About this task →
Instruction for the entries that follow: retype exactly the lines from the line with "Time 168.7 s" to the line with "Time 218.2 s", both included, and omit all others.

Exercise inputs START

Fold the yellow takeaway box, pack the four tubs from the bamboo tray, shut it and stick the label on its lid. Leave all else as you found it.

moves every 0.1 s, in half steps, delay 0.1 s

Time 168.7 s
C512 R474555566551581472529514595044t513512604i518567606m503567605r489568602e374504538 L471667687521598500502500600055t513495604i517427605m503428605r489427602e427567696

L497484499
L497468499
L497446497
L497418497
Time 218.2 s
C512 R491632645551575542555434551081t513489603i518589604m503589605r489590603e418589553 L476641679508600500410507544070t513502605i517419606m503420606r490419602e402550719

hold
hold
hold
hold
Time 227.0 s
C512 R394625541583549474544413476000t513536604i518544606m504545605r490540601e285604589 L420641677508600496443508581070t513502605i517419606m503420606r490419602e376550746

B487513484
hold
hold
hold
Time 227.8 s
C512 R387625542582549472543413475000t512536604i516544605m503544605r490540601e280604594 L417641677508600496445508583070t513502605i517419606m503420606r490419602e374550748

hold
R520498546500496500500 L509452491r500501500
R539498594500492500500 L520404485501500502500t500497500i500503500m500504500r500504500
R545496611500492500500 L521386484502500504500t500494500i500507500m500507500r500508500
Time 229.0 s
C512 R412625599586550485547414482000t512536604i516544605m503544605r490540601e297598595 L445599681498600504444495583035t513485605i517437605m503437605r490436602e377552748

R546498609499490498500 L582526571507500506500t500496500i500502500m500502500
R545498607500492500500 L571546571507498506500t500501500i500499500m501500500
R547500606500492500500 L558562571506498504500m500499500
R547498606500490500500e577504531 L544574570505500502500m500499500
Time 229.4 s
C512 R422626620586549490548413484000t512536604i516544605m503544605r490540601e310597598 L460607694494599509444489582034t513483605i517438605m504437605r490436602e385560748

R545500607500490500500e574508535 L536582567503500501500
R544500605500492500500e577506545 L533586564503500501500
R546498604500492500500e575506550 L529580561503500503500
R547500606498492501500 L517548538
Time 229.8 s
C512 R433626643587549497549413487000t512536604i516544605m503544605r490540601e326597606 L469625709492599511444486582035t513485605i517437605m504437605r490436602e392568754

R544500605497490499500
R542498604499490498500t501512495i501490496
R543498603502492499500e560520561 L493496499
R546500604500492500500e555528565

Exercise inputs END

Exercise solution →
Time 168.7 s
C512 R474555566551581472529514595044t513512604i518567606m503567605r489568602e374504538 L471667687521598500502500600055t513495604i517427605m503428605r489427602e427567696

L497484499
L497468499
L497446497
L497418497
Time 218.2 s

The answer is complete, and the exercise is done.